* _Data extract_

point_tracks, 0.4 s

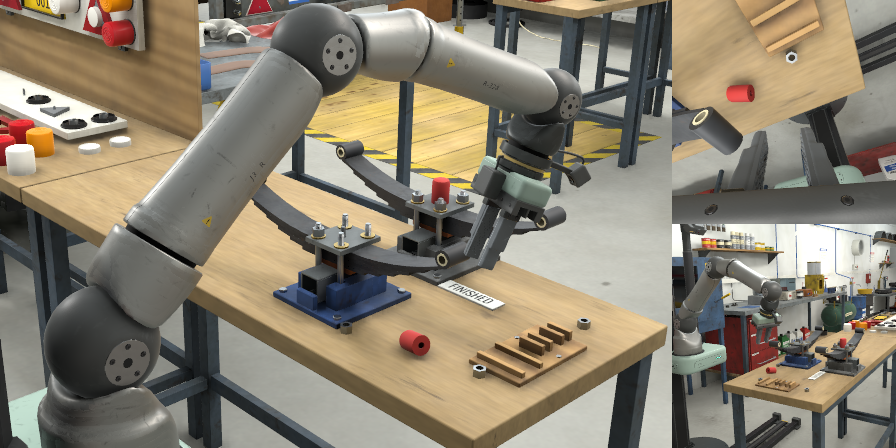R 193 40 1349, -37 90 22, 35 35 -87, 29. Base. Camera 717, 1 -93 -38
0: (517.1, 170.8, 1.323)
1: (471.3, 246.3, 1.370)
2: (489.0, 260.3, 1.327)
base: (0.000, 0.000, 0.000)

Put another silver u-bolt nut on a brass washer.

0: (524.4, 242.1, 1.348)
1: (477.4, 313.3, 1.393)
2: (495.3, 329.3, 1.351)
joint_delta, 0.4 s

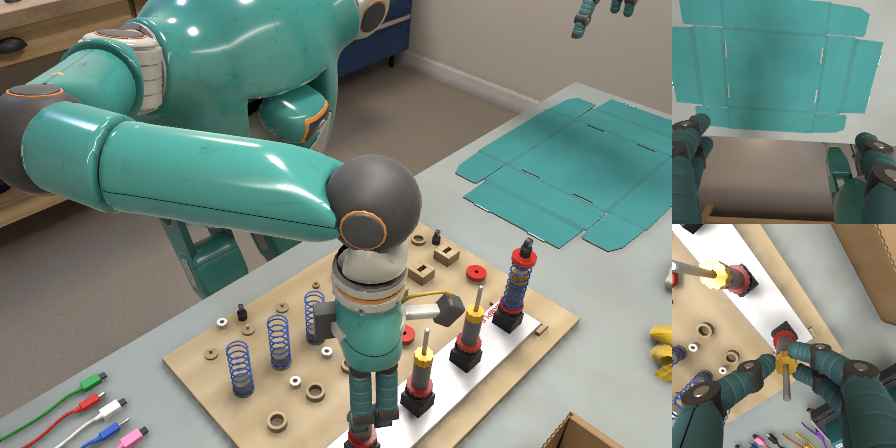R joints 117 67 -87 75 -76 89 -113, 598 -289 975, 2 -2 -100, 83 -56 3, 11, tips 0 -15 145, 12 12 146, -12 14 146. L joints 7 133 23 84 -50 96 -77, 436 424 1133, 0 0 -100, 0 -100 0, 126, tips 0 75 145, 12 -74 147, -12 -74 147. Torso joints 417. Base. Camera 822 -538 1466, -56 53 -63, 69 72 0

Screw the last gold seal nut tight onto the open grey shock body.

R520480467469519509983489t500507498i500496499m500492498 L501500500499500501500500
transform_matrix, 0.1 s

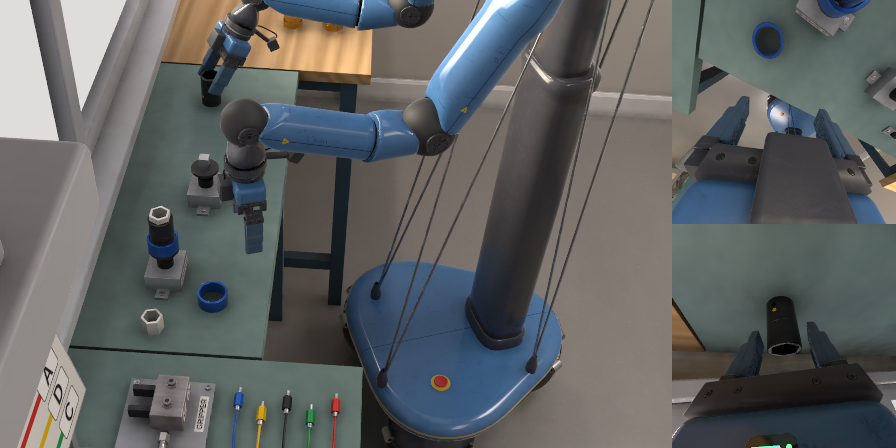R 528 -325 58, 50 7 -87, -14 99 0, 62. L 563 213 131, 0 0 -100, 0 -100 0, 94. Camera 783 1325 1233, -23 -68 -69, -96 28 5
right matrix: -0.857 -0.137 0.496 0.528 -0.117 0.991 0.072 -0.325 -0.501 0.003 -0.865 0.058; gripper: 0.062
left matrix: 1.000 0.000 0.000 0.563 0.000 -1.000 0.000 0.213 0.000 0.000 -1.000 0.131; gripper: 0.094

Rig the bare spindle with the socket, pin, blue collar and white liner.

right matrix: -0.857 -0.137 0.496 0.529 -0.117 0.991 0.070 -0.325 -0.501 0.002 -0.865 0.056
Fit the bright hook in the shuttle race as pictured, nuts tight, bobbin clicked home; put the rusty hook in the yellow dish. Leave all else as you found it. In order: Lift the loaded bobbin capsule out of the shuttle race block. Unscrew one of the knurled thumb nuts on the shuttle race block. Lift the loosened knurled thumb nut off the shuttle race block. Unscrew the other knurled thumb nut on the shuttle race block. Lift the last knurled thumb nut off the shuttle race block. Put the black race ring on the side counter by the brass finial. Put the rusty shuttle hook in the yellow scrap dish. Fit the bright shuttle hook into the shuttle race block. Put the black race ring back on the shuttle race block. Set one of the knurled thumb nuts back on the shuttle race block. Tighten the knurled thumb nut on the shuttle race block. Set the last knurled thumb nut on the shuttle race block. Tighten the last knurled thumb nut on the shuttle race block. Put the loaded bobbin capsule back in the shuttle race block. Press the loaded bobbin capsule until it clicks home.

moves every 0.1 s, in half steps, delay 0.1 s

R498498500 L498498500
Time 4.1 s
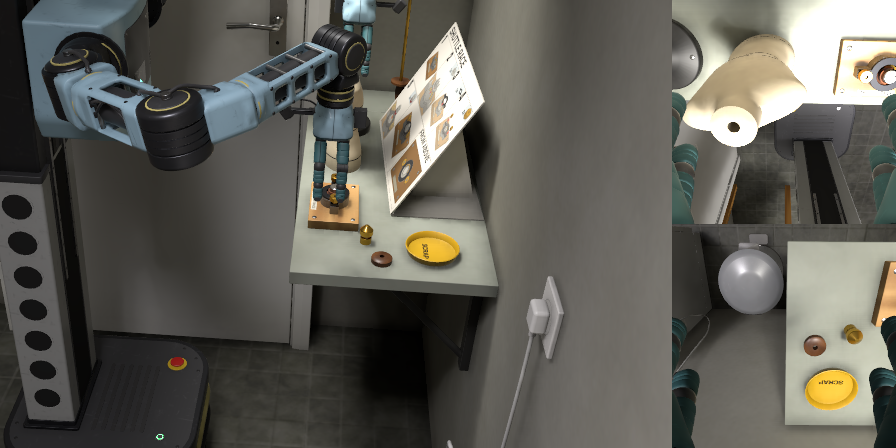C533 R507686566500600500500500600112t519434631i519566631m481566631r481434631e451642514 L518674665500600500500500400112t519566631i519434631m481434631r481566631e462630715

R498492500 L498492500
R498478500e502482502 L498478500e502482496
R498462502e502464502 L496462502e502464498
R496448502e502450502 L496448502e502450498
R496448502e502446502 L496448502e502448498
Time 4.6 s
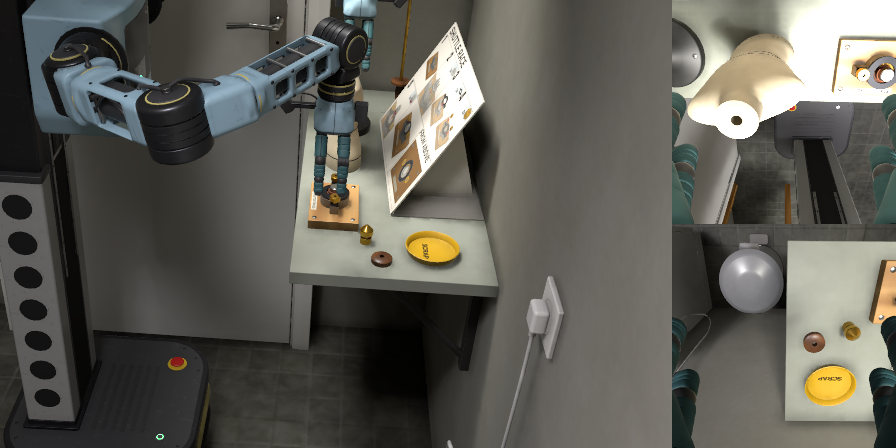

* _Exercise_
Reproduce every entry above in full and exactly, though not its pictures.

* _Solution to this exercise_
point_tracks, 0.4 s

R 193 40 1349, -37 90 22, 35 35 -87, 29. Base. Camera 717, 1 -93 -38
0: (517.1, 170.8, 1.323)
1: (471.3, 246.3, 1.370)
2: (489.0, 260.3, 1.327)
base: (0.000, 0.000, 0.000)

Put another silver u-bolt nut on a brass washer.

0: (524.4, 242.1, 1.348)
1: (477.4, 313.3, 1.393)
2: (495.3, 329.3, 1.351)
joint_delta, 0.4 s

R joints 117 67 -87 75 -76 89 -113, 598 -289 975, 2 -2 -100, 83 -56 3, 11, tips 0 -15 145, 12 12 146, -12 14 146. L joints 7 133 23 84 -50 96 -77, 436 424 1133, 0 0 -100, 0 -100 0, 126, tips 0 75 145, 12 -74 147, -12 -74 147. Torso joints 417. Base. Camera 822 -538 1466, -56 53 -63, 69 72 0

Screw the last gold seal nut tight onto the open grey shock body.

R520480467469519509983489t500507498i500496499m500492498 L501500500499500501500500
transform_matrix, 0.1 s

R 528 -325 58, 50 7 -87, -14 99 0, 62. L 563 213 131, 0 0 -100, 0 -100 0, 94. Camera 783 1325 1233, -23 -68 -69, -96 28 5
right matrix: -0.857 -0.137 0.496 0.528 -0.117 0.991 0.072 -0.325 -0.501 0.003 -0.865 0.058; gripper: 0.062
left matrix: 1.000 0.000 0.000 0.563 0.000 -1.000 0.000 0.213 0.000 0.000 -1.000 0.131; gripper: 0.094

Rig the bare spindle with the socket, pin, blue collar and white liner.

right matrix: -0.857 -0.137 0.496 0.529 -0.117 0.991 0.070 -0.325 -0.501 0.002 -0.865 0.056
Fit the bright hook in the shuttle race as pictured, nuts tight, bobbin clicked home; put the rusty hook in the yellow dish. Leave all else as you found it. In order: Lift the loaded bobbin capsule out of the shuttle race block. Unscrew one of the knurled thumb nuts on the shuttle race block. Lift the loosened knurled thumb nut off the shuttle race block. Unscrew the other knurled thumb nut on the shuttle race block. Lift the last knurled thumb nut off the shuttle race block. Put the black race ring on the side counter by the brass finial. Put the rusty shuttle hook in the yellow scrap dish. Fit the bright shuttle hook into the shuttle race block. Put the black race ring back on the shuttle race block. Set one of the knurled thumb nuts back on the shuttle race block. Tighten the knurled thumb nut on the shuttle race block. Set the last knurled thumb nut on the shuttle race block. Tighten the last knurled thumb nut on the shuttle race block. Put the loaded bobbin capsule back in the shuttle race block. Press the loaded bobbin capsule until it clicks home.

moves every 0.1 s, in half steps, delay 0.1 s

R498498500 L498498500
Time 4.1 s
C533 R507686566500600500500500600112t519434631i519566631m481566631r481434631e451642514 L518674665500600500500500400112t519566631i519434631m481434631r481566631e462630715

R498492500 L498492500
R498478500e502482502 L498478500e502482496
R498462502e502464502 L496462502e502464498
R496448502e502450502 L496448502e502450498
R496448502e502446502 L496448502e502448498
Time 4.6 s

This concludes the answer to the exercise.